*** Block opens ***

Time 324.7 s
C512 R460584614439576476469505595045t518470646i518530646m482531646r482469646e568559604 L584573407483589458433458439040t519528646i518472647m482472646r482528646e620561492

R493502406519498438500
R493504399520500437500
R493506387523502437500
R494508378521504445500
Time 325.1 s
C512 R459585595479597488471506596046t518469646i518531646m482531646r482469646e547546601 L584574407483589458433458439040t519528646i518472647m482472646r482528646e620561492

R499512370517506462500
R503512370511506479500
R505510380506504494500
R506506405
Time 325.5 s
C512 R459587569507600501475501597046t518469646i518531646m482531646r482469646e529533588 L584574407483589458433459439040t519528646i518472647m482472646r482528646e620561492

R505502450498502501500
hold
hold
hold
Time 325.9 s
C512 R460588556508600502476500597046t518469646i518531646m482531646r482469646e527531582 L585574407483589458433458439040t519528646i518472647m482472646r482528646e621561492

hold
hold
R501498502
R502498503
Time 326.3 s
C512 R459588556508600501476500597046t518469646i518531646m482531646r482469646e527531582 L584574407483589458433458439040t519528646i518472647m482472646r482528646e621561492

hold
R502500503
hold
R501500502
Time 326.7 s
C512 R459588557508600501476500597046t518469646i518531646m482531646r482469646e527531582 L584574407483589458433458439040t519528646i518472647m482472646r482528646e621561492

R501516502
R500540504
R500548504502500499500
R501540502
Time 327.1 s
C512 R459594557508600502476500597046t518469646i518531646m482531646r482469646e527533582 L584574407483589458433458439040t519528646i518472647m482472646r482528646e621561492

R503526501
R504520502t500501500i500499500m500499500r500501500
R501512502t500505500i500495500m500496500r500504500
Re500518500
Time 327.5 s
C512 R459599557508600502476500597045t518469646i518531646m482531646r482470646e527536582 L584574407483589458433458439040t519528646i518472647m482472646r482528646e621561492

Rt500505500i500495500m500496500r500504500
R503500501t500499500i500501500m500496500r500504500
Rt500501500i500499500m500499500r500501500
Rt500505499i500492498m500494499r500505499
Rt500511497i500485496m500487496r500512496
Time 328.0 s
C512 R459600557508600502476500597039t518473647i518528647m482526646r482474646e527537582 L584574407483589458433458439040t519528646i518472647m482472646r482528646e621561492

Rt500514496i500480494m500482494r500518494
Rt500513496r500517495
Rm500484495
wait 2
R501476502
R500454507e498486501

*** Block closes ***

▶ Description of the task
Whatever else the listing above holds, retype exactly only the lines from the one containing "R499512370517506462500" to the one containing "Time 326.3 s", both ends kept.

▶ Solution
R499512370517506462500
R503512370511506479500
R505510380506504494500
R506506405
Time 325.5 s
C512 R459587569507600501475501597046t518469646i518531646m482531646r482469646e529533588 L584574407483589458433459439040t519528646i518472647m482472646r482528646e620561492

R505502450498502501500
hold
hold
hold
Time 325.9 s
C512 R460588556508600502476500597046t518469646i518531646m482531646r482469646e527531582 L585574407483589458433458439040t519528646i518472647m482472646r482528646e621561492

hold
hold
R501498502
R502498503
Time 326.3 s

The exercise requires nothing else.